In any of the examples described herein that comprise a control unit, the
control unit
may be located near to, or remotely from the sensing assembly.
In any of the examples described herein, the optical fibre(s) used to connect
the
pressure sensor(s) to the multiplexer and/or the interrogator may comprise a
polyamide
coated silica fibre.
In a further example, at least a part of the optical fibre(s) used to connect
the pressure
sensor(s) to the multiplexer and/or the interrogator may comprise a metal clad
silica
fibre.
In a further example, at least a part of the optical fibre(s) used to connect
the pressure
sensor(s) to the multiplexer and/or the interrogator may comprises a sapphire
fibre.
The pressure sensor(s) may comprise an intensity based optical fibre pressure
sensor.
The pressure sensor(s) may comprise a Fibre Bragg Grating sensor.

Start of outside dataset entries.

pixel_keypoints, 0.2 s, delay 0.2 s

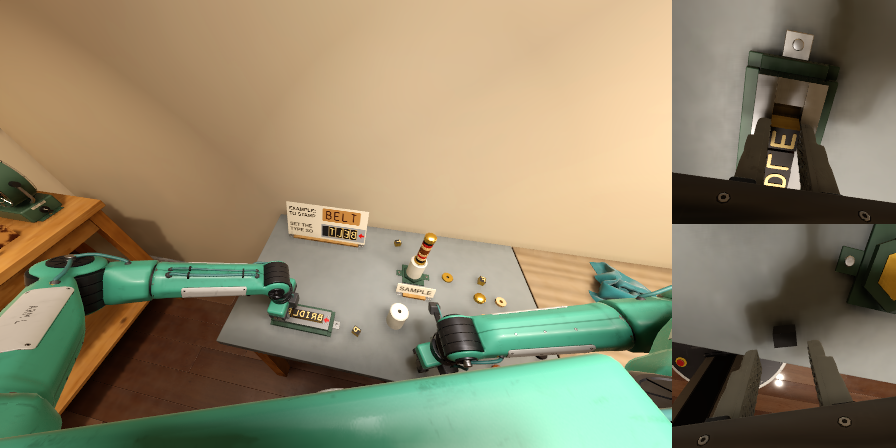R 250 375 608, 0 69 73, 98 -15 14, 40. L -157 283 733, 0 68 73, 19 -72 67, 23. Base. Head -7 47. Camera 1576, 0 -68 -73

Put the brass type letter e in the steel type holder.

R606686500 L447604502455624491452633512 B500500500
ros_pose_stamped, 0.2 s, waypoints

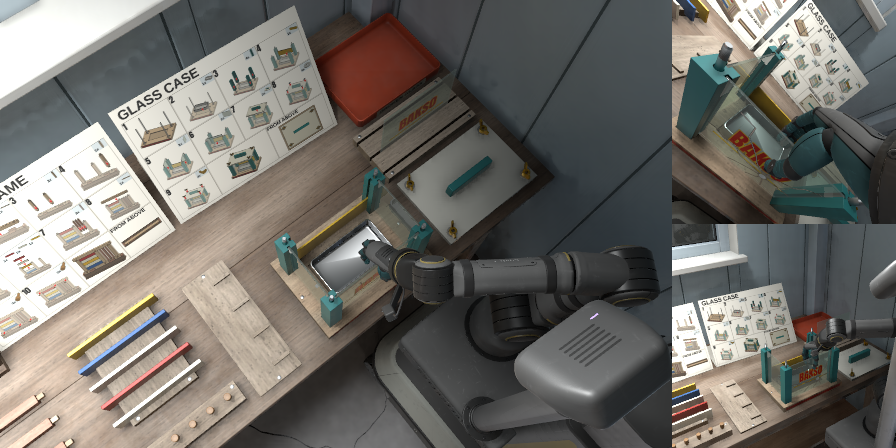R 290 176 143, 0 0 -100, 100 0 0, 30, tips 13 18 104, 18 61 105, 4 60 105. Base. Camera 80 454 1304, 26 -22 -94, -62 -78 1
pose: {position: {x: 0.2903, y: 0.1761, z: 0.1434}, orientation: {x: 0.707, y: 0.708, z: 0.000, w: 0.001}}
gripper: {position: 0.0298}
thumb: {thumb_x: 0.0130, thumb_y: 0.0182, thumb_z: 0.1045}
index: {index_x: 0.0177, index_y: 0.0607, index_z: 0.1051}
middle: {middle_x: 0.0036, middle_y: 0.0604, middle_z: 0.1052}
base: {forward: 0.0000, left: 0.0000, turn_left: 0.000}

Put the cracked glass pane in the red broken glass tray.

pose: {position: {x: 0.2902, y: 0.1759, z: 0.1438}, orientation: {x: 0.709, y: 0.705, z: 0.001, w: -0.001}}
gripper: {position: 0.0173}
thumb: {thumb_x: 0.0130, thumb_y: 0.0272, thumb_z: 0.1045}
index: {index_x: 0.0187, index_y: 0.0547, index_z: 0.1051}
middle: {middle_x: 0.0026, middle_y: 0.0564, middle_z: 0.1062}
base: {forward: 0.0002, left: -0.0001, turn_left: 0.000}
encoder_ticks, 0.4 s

The pressure sensor(s) may comprise a Fabry-Perot based pressure sensor.
In an example wherein the pressure sensor comprises a diaphragm, the pressure
diaphragm may be formed at least partially from etched silicon, and may be
formed at
least partially from etched silicon carbide. The pressure diaphragm may also
be
formed at least partially from a metal. In one example, the metal may comprise
TZM
alloy.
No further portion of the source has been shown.